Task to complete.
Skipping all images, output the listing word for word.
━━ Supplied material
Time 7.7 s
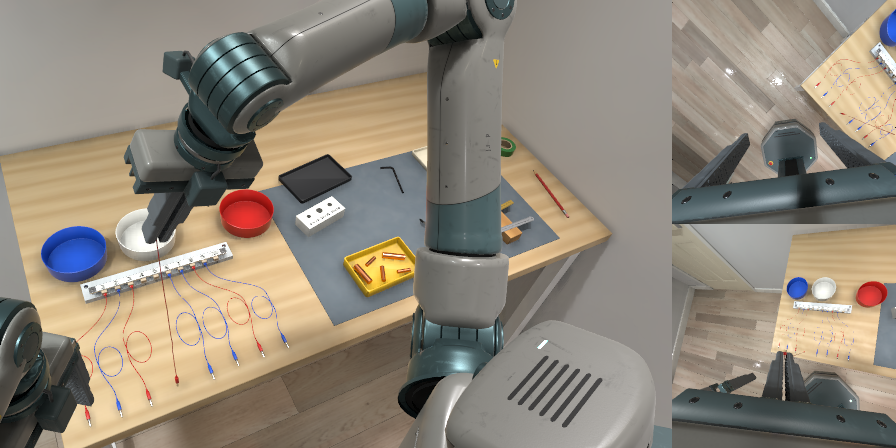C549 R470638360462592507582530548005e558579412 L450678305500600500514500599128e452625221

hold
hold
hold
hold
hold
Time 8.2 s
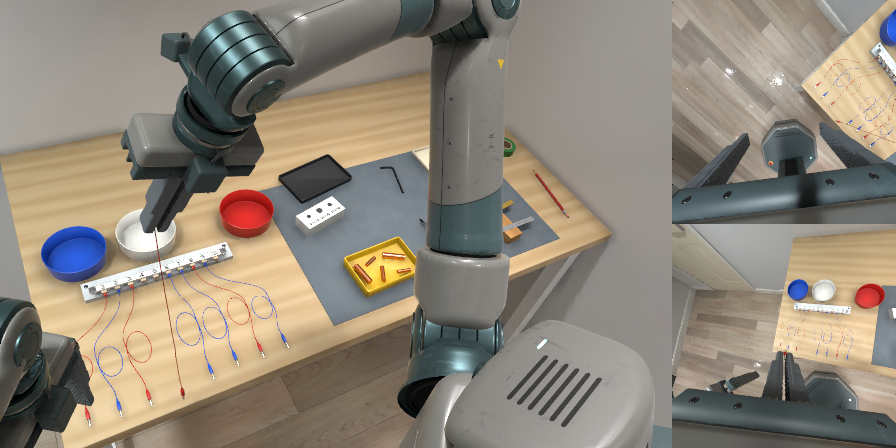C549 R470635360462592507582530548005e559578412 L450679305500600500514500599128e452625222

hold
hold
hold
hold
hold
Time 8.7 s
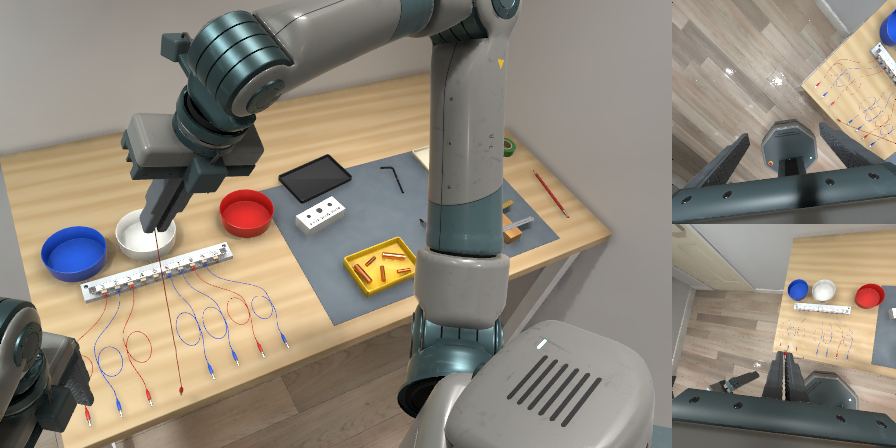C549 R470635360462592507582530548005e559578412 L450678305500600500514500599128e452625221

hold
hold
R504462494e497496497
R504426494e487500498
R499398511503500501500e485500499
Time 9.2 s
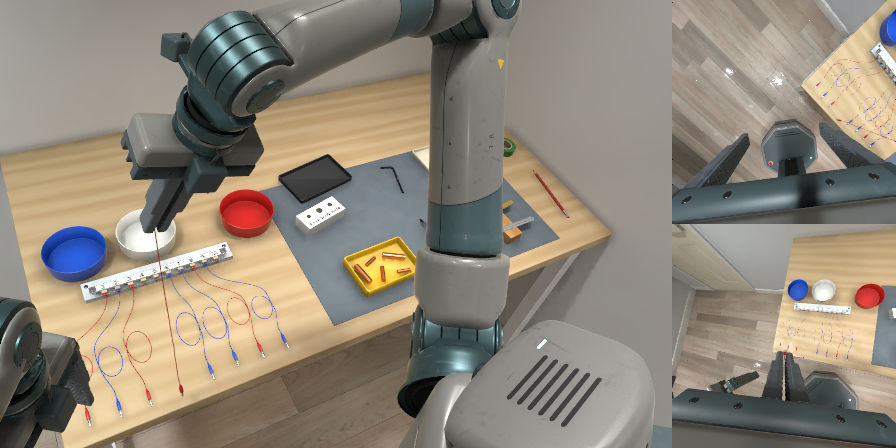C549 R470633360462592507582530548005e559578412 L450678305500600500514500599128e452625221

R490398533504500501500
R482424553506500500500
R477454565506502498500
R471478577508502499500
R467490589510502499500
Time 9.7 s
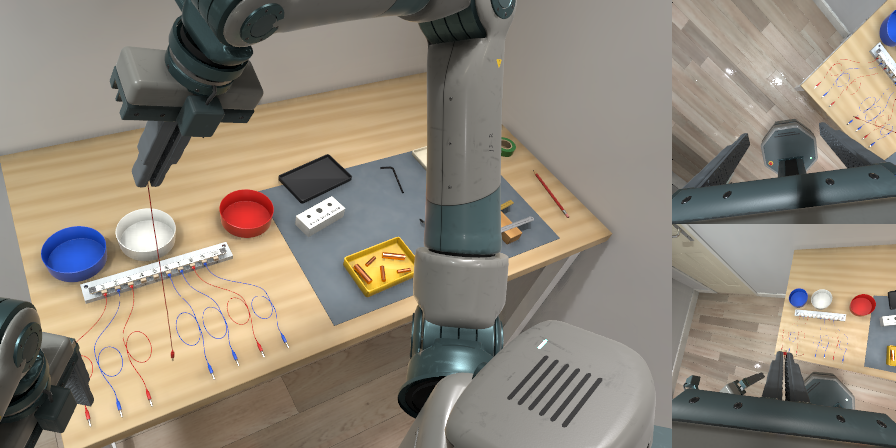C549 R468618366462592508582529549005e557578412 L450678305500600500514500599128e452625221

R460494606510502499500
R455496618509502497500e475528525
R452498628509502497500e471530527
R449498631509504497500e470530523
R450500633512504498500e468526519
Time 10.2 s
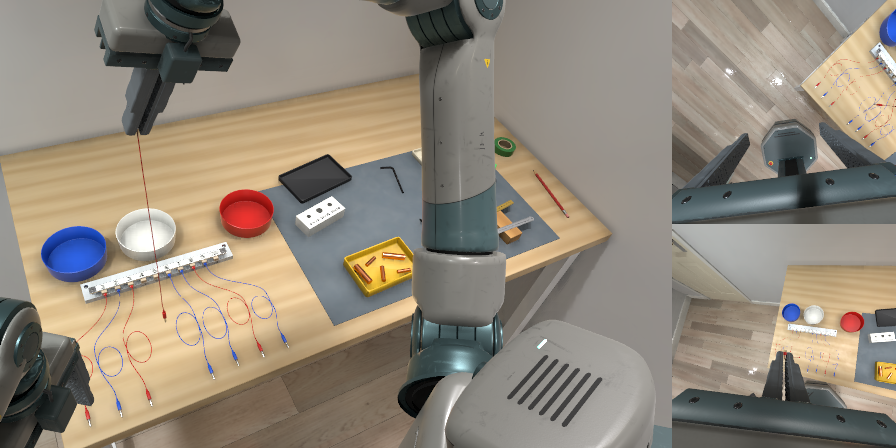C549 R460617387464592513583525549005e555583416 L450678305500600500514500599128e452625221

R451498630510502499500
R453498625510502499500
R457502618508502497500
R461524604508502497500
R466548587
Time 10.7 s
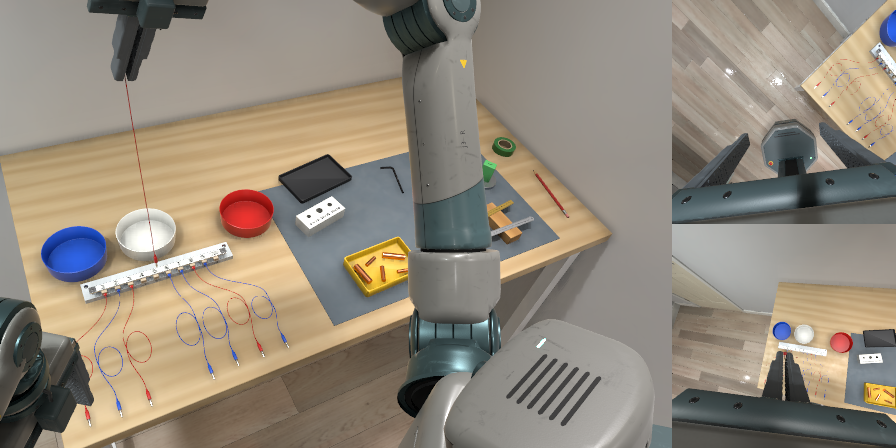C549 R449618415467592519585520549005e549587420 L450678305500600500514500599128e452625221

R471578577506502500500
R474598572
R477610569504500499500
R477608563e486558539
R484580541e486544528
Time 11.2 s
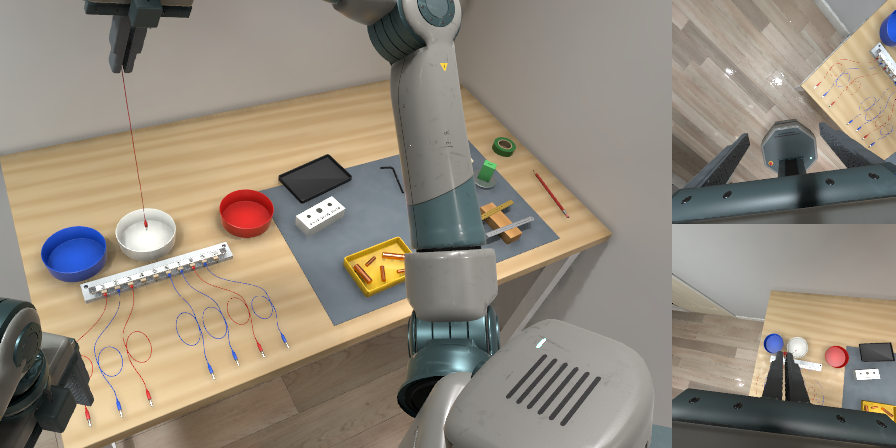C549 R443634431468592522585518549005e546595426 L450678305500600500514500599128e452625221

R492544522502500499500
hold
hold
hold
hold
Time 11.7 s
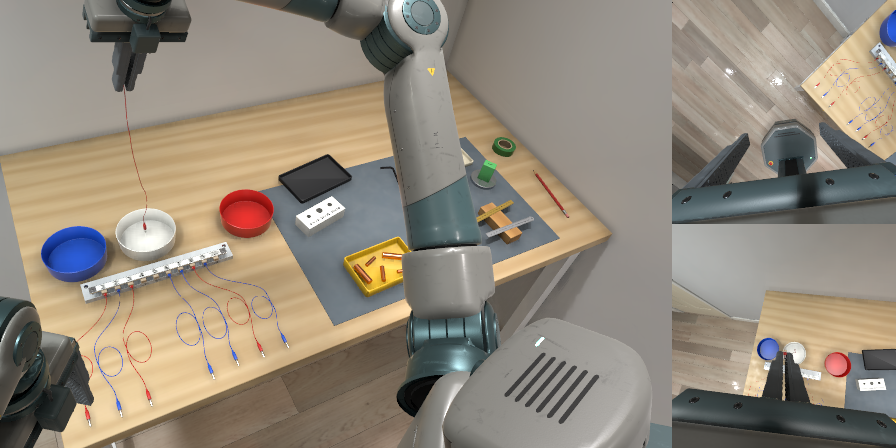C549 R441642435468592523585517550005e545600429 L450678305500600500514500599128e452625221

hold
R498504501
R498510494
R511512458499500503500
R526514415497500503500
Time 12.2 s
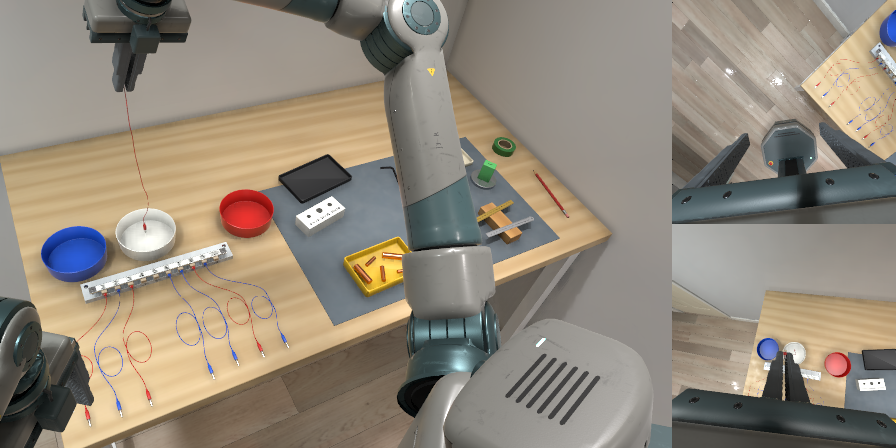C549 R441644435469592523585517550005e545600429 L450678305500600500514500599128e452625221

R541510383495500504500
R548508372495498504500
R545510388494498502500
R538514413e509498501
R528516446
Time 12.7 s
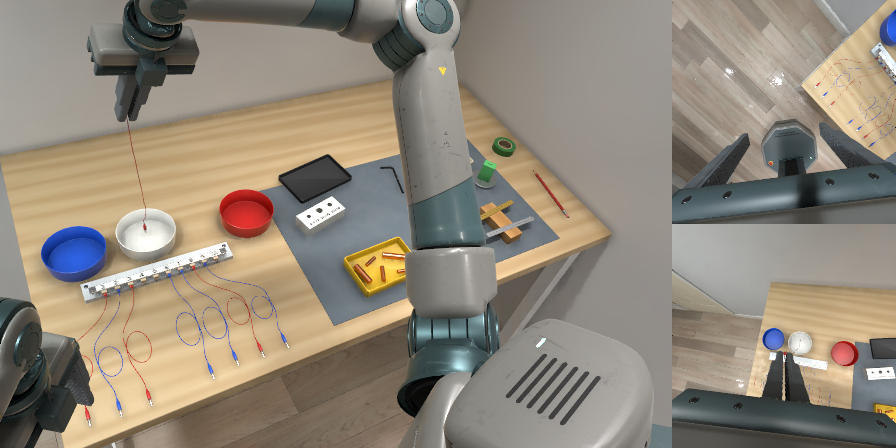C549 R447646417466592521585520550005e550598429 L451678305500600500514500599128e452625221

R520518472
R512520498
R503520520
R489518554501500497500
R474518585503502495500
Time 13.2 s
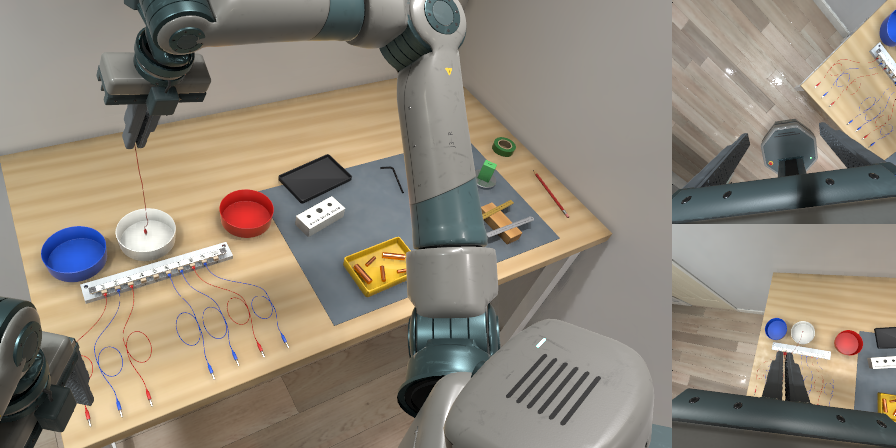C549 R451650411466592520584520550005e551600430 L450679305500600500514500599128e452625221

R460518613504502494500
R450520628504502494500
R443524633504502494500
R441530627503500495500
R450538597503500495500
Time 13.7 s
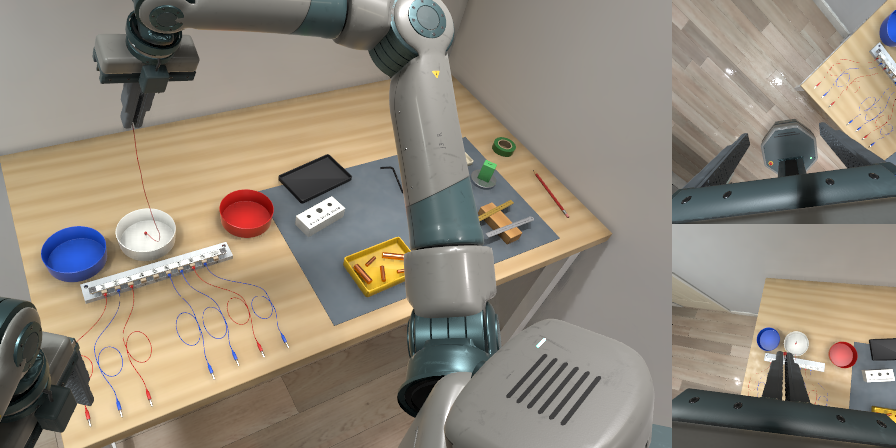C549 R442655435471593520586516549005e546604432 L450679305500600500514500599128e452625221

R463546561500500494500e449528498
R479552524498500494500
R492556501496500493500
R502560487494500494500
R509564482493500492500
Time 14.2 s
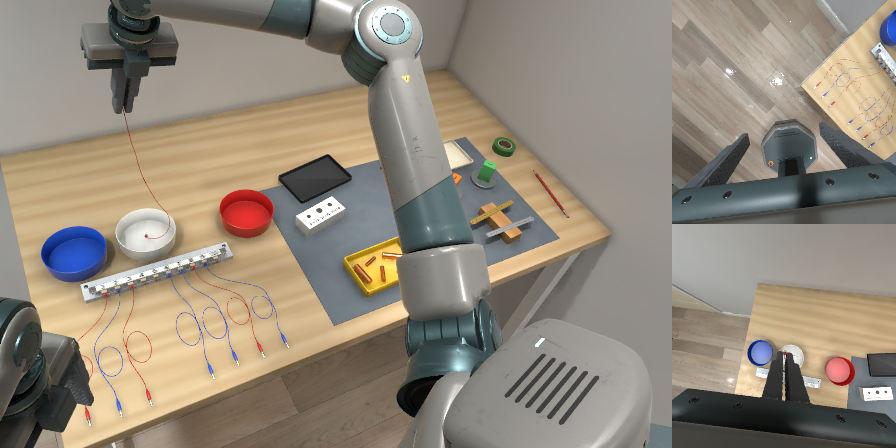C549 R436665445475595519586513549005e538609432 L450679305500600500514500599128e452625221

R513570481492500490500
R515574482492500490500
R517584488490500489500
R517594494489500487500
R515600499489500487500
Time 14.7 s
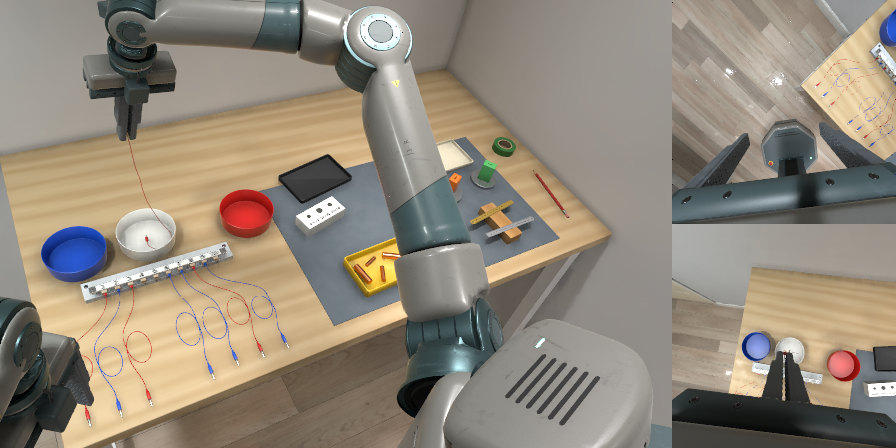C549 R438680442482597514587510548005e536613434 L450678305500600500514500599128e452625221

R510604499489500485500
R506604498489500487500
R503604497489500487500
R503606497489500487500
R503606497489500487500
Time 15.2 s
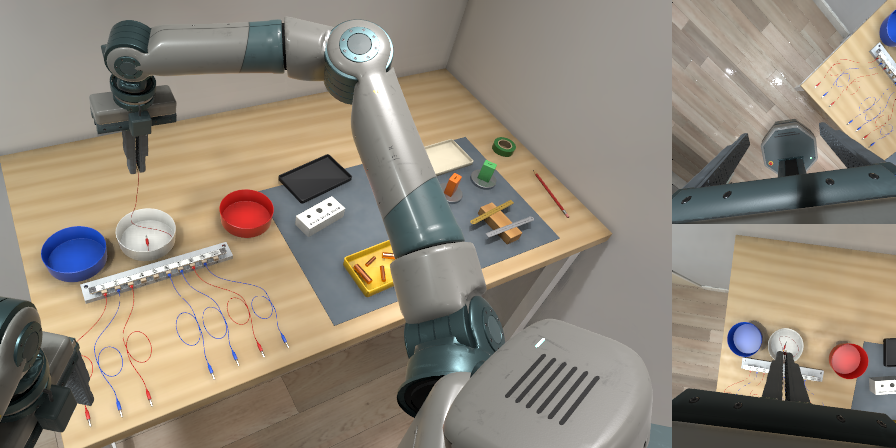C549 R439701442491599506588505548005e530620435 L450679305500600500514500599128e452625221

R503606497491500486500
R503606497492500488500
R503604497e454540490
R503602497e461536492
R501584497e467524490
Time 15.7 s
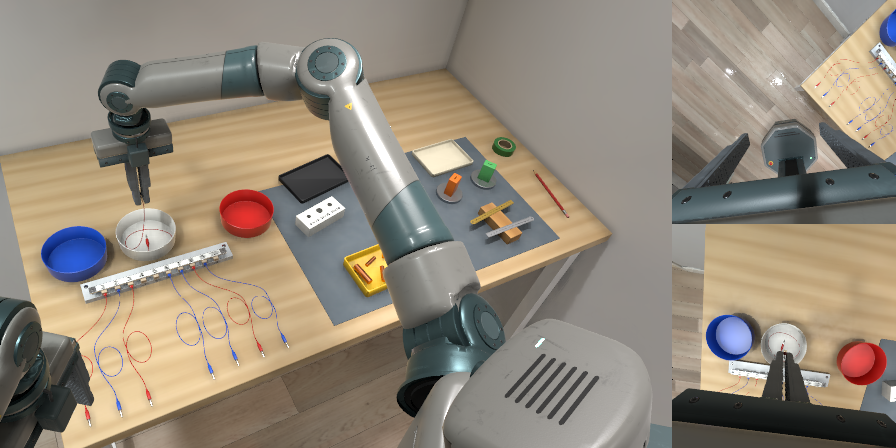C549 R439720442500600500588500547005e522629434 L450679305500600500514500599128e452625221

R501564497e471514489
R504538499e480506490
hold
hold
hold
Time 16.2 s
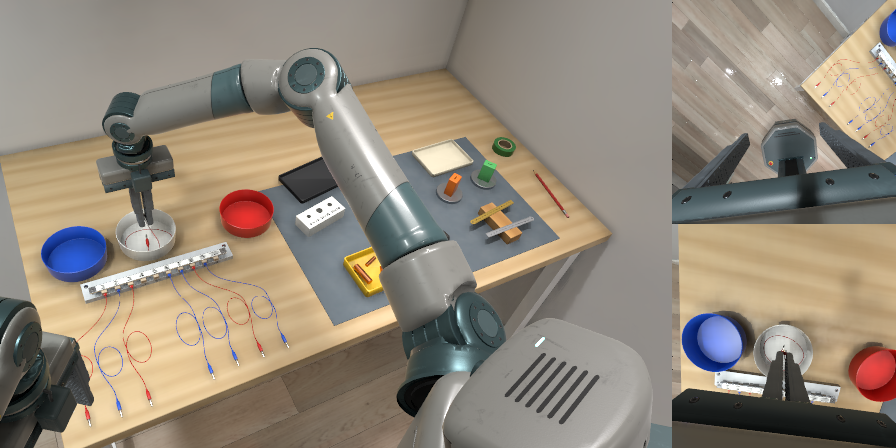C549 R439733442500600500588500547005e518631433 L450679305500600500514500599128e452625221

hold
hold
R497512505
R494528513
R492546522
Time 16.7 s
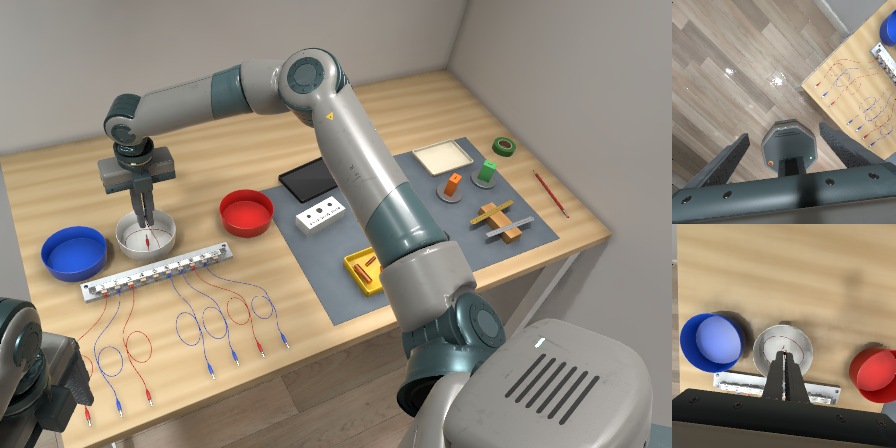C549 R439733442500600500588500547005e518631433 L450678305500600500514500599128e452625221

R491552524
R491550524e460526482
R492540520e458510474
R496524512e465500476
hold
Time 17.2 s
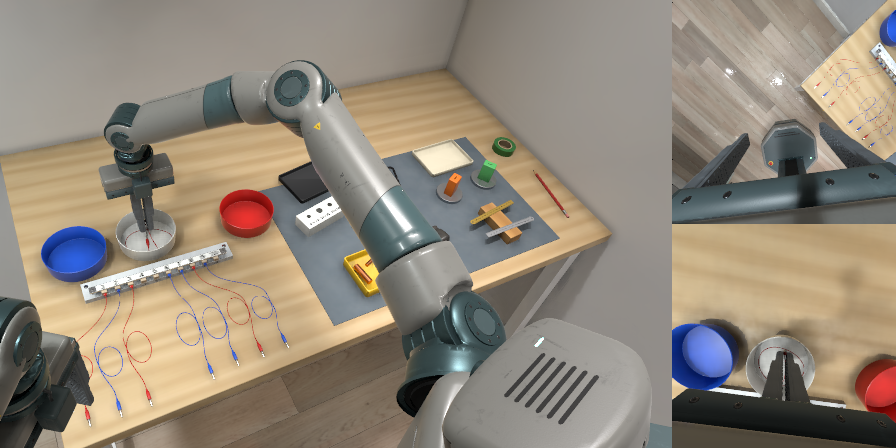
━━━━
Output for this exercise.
Time 7.7 s
C549 R470638360462592507582530548005e558579412 L450678305500600500514500599128e452625221

hold
hold
hold
hold
hold
Time 8.2 s
C549 R470635360462592507582530548005e559578412 L450679305500600500514500599128e452625222

hold
hold
hold
hold
hold
Time 8.7 s
C549 R470635360462592507582530548005e559578412 L450678305500600500514500599128e452625221

hold
hold
R504462494e497496497
R504426494e487500498
R499398511503500501500e485500499
Time 9.2 s
C549 R470633360462592507582530548005e559578412 L450678305500600500514500599128e452625221

R490398533504500501500
R482424553506500500500
R477454565506502498500
R471478577508502499500
R467490589510502499500
Time 9.7 s
C549 R468618366462592508582529549005e557578412 L450678305500600500514500599128e452625221

R460494606510502499500
R455496618509502497500e475528525
R452498628509502497500e471530527
R449498631509504497500e470530523
R450500633512504498500e468526519
Time 10.2 s
C549 R460617387464592513583525549005e555583416 L450678305500600500514500599128e452625221

R451498630510502499500
R453498625510502499500
R457502618508502497500
R461524604508502497500
R466548587
Time 10.7 s
C549 R449618415467592519585520549005e549587420 L450678305500600500514500599128e452625221

R471578577506502500500
R474598572
R477610569504500499500
R477608563e486558539
R484580541e486544528
Time 11.2 s
C549 R443634431468592522585518549005e546595426 L450678305500600500514500599128e452625221

R492544522502500499500
hold
hold
hold
hold
Time 11.7 s
C549 R441642435468592523585517550005e545600429 L450678305500600500514500599128e452625221

hold
R498504501
R498510494
R511512458499500503500
R526514415497500503500
Time 12.2 s
C549 R441644435469592523585517550005e545600429 L450678305500600500514500599128e452625221

R541510383495500504500
R548508372495498504500
R545510388494498502500
R538514413e509498501
R528516446
Time 12.7 s
C549 R447646417466592521585520550005e550598429 L451678305500600500514500599128e452625221

R520518472
R512520498
R503520520
R489518554501500497500
R474518585503502495500
Time 13.2 s
C549 R451650411466592520584520550005e551600430 L450679305500600500514500599128e452625221

R460518613504502494500
R450520628504502494500
R443524633504502494500
R441530627503500495500
R450538597503500495500
Time 13.7 s
C549 R442655435471593520586516549005e546604432 L450679305500600500514500599128e452625221

R463546561500500494500e449528498
R479552524498500494500
R492556501496500493500
R502560487494500494500
R509564482493500492500
Time 14.2 s
C549 R436665445475595519586513549005e538609432 L450679305500600500514500599128e452625221

R513570481492500490500
R515574482492500490500
R517584488490500489500
R517594494489500487500
R515600499489500487500
Time 14.7 s
C549 R438680442482597514587510548005e536613434 L450678305500600500514500599128e452625221

R510604499489500485500
R506604498489500487500
R503604497489500487500
R503606497489500487500
R503606497489500487500
Time 15.2 s
C549 R439701442491599506588505548005e530620435 L450679305500600500514500599128e452625221

R503606497491500486500
R503606497492500488500
R503604497e454540490
R503602497e461536492
R501584497e467524490
Time 15.7 s
C549 R439720442500600500588500547005e522629434 L450679305500600500514500599128e452625221

R501564497e471514489
R504538499e480506490
hold
hold
hold
Time 16.2 s
C549 R439733442500600500588500547005e518631433 L450679305500600500514500599128e452625221

hold
hold
R497512505
R494528513
R492546522
Time 16.7 s
C549 R439733442500600500588500547005e518631433 L450678305500600500514500599128e452625221

R491552524
R491550524e460526482
R492540520e458510474
R496524512e465500476
hold
Time 17.2 s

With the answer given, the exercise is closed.